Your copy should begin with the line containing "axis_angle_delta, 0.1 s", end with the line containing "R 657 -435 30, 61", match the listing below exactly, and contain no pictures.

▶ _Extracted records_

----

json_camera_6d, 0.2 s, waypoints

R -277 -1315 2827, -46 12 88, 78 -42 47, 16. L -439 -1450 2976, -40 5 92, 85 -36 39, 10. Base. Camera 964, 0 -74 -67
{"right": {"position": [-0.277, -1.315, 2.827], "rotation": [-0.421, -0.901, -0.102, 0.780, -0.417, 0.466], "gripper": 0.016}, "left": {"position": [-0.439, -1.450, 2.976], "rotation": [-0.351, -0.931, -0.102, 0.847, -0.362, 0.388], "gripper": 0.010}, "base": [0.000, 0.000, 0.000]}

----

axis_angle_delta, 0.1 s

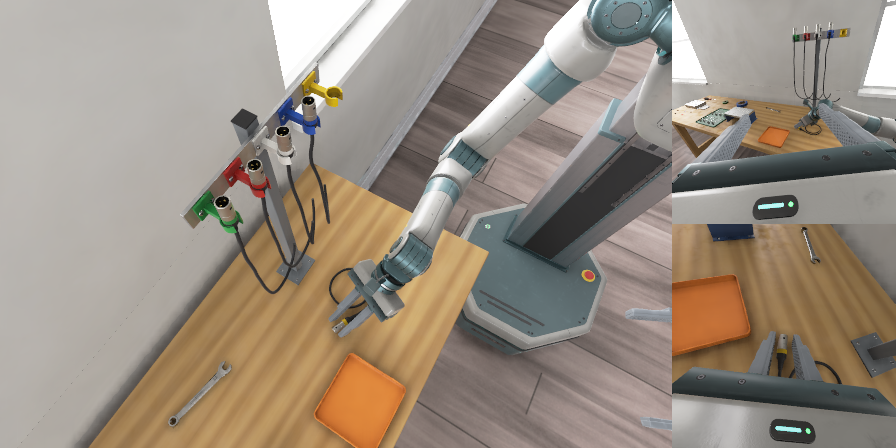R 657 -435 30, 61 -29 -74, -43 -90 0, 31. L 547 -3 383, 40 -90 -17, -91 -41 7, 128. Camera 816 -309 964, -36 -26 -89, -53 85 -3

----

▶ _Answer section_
axis_angle_delta, 0.1 s

R 657 -435 30, 61 -29 -74, -43 -90 0, 31. L 547 -3 383, 40 -90 -17, -91 -41 7, 128. Camera 816 -309 964, -36 -26 -89, -53 85 -3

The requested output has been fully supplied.